Burning for the Cause

From Tunisia to Tibet, self-immolation is now -- tragically -- back in vogue as a dramatic means of protest. But does it really work?

In June 1963, a Vietnamese monk named Thich Quang Duc sat down in the middle of a busy intersection in Saigon and assumed the lotus position. Several other monks poured gasoline over him and retreated to a safe distance. Then he set himself on fire. As recounted by Oxford sociologist Michael Biggs, one of Quang Duc's students later described him as "sitting bravely and peacefully, enveloped in flames."

The monk's friends had taken care to ensure that foreign reporters were on the scene, and the photos and TV footage of his blazing body quickly spread around the world. Quang Duc staged his act to protest the presumed anti-Buddhist policies of South Vietnamese president Ngo Dinh Diem (a Catholic), but images of this blood-curdling act of self-sacrifice soon became emblems of a broader campaign of resistance against the Vietnam War. Not only did other Vietnamese Buddhist monks follow Quang Duc's example, but at least three Americans did as well.

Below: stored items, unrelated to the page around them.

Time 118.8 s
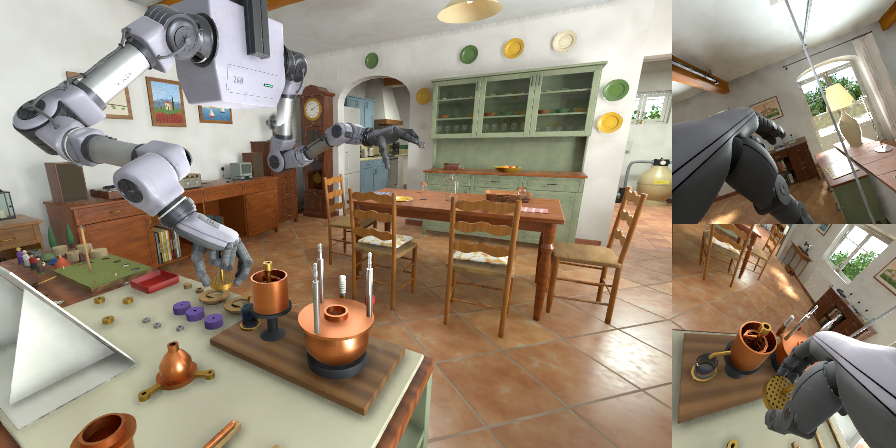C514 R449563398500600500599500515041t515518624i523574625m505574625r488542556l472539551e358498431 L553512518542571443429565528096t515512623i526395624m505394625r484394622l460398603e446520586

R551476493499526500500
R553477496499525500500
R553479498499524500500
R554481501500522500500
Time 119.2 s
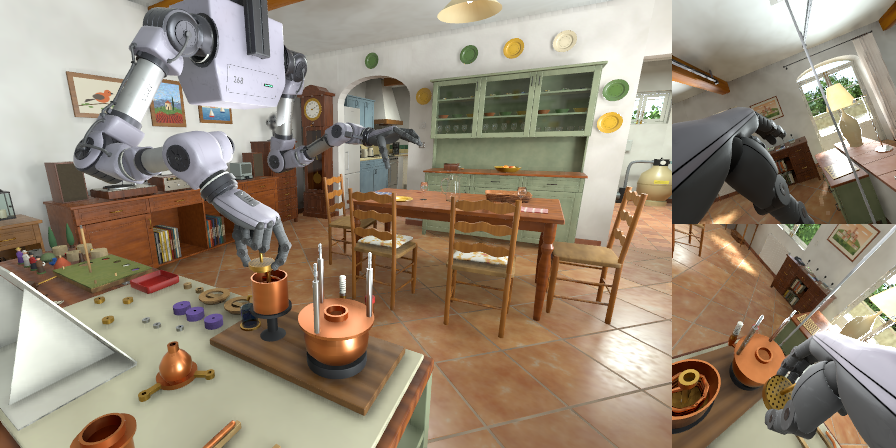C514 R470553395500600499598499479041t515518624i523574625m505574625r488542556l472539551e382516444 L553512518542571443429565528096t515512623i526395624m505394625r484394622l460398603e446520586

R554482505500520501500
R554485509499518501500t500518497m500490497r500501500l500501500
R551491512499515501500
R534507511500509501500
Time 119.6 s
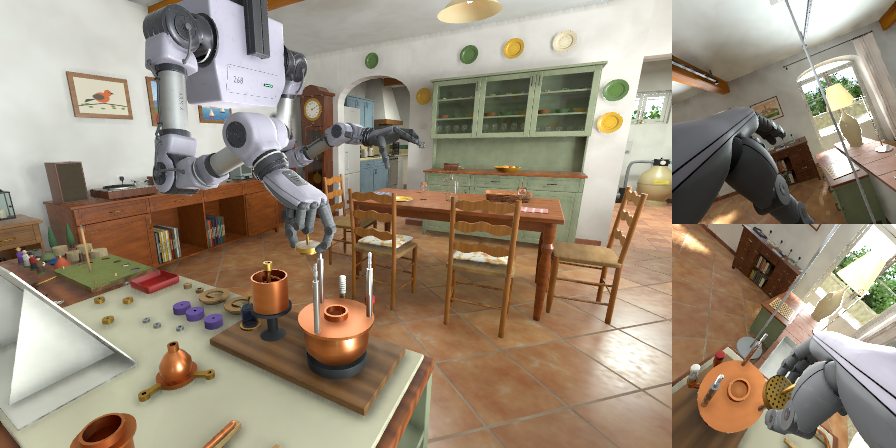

Thich Quang Duc's body may have been consumed by the flames, but nearly half a century later his spirit seems to be more alive than ever. The revolutions that have been coursing around the Middle East started in January 2011, when a Tunisian produce seller set himself ablaze to protest the abuses of local authorities. Mohamed Bouazizi's death inspired a series of less-noted but equally horrific acts of public suicide in Egypt, Algeria, Saudi Arabia, and even Mauritania. Since February 2009, meanwhile, at least a dozen Tibetan monks have set themselves on fire to protest a continuing political crackdown by authorities in Beijing. Most have died. The last incident occurred in the Nepalese capital of Kathmandu on Nov. 10, when bystanders thwarted an exiled Tibetan's attempt at self-immolation.

On Wednesday came a report from the Daily Telegraph, which revealed that a Chinese man -- in what may have been the first such protest in the heart of Beijing for more than a decade -- had failed in an attempt to commit suicide by fire in Tiananmen Square on Oct. 21. The Chinese authorities, who initially passed over the incident in silence, have now admitted that a man identified only as Mr. Wang "took the extreme action because of discontent over the outcome of a civil litigation in a local court." This unusual degree of detail in the government's statement suggests an eagerness to dispel any connection between Wang's attempted self-destruction and the recent events in Tibet

Self-immolation as a form of political protest is far more common than you might think. It's particularly prevalent in countries that are home to many Buddhists and Hindus, who have long ascetic traditions that sometimes involve radical acts of physical self-abnegation. In 1990, for example, more than 200 upper-caste Indians set themselves on fire to protest government plans to reserve spots at university for people from the lower castes. Sharon Erickson Nepstad, an American sociologist who studies nonviolent resistance movements, says that Mahatma Gandhi based his theory of civil disobedience on the Hindu concept of tapasya, the embrace of suffering in the service of a higher cause. (The word literally means "heat.") People sometimes forget, Nepstad says, that Gandhi regarded his activist followers as "nonviolent warriors," ready to die for their cause even as they rejected attacks against others. (Intriguingly, as Nepstad points out, those three Americans who killed themselves to protest the Vietnam War were two Quakers and a left-wing Catholic, all of them members of avowedly pacifist groups.)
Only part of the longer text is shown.